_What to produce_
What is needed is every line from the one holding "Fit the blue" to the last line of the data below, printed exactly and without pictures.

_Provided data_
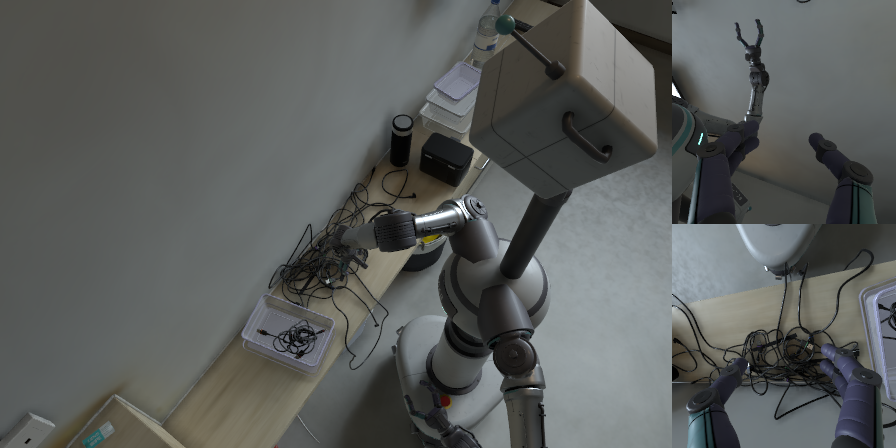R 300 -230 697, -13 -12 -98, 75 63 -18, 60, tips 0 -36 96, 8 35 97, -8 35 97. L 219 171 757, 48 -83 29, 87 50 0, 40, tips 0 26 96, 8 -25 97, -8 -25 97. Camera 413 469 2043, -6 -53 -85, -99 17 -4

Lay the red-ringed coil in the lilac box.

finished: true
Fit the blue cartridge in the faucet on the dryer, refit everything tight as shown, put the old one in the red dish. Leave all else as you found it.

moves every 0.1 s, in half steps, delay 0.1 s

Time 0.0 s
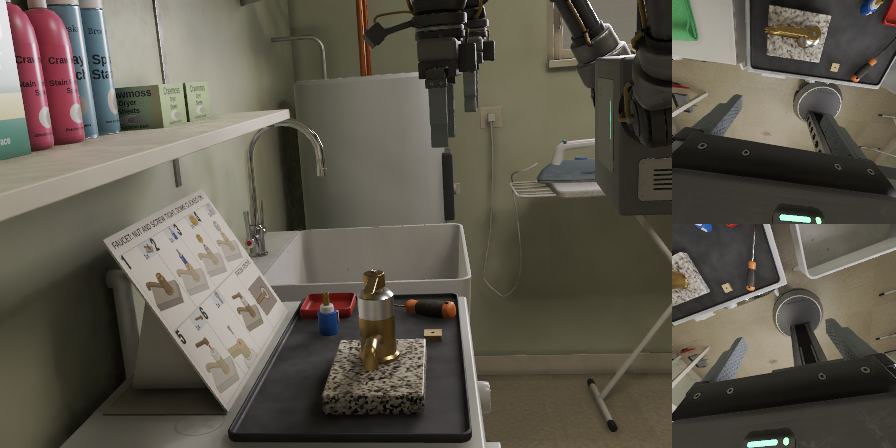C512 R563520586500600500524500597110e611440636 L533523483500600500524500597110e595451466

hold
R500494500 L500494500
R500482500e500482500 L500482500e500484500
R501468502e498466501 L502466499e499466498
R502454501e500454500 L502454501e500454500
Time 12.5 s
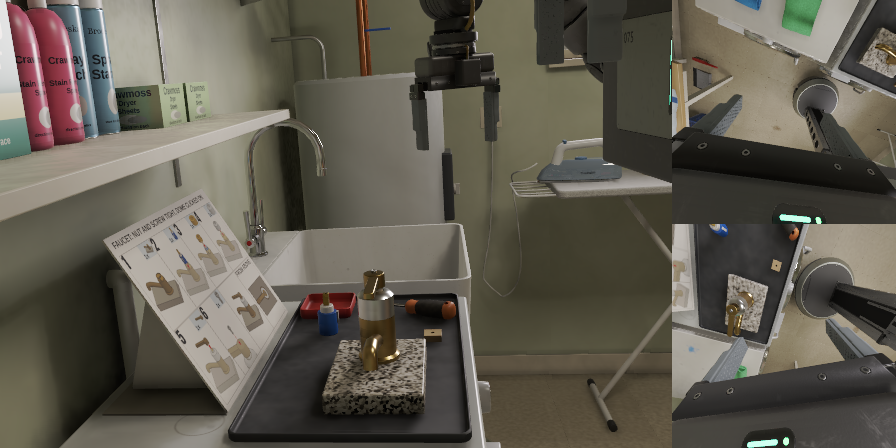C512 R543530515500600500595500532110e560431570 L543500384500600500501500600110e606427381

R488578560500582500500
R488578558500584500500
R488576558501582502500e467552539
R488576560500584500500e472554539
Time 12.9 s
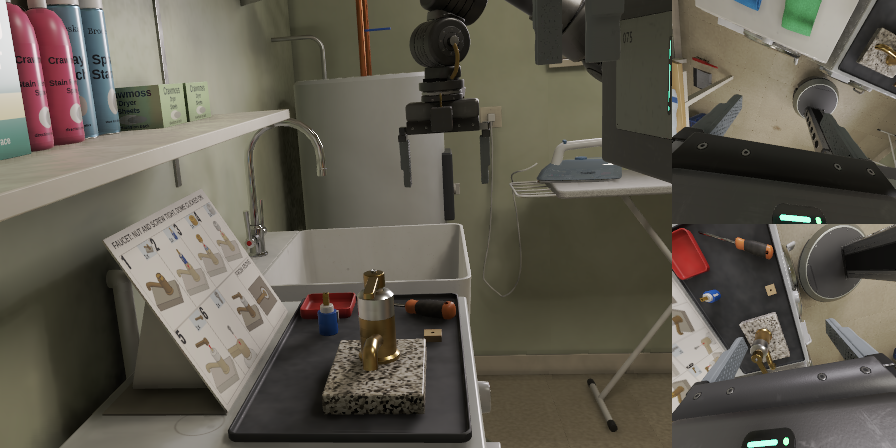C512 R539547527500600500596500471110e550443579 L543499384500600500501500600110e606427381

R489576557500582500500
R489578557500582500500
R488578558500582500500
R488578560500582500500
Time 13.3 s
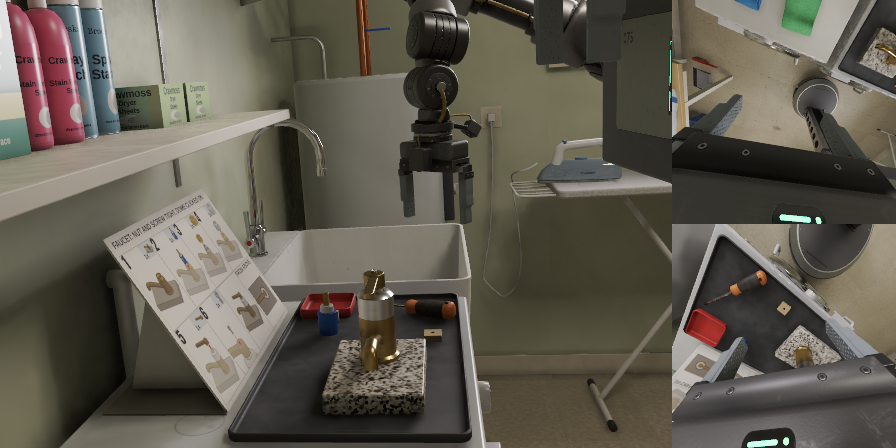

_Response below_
Fit the blue cartridge in the faucet on the dryer, refit everything tight as shown, put the old one in the red dish. Leave all else as you found it.

moves every 0.1 s, in half steps, delay 0.1 s

Time 0.0 s
C512 R563520586500600500524500597110e611440636 L533523483500600500524500597110e595451466

hold
R500494500 L500494500
R500482500e500482500 L500482500e500484500
R501468502e498466501 L502466499e499466498
R502454501e500454500 L502454501e500454500
Time 12.5 s
C512 R543530515500600500595500532110e560431570 L543500384500600500501500600110e606427381

R488578560500582500500
R488578558500584500500
R488576558501582502500e467552539
R488576560500584500500e472554539
Time 12.9 s
C512 R539547527500600500596500471110e550443579 L543499384500600500501500600110e606427381

R489576557500582500500
R489578557500582500500
R488578558500582500500
R488578560500582500500
Time 13.3 s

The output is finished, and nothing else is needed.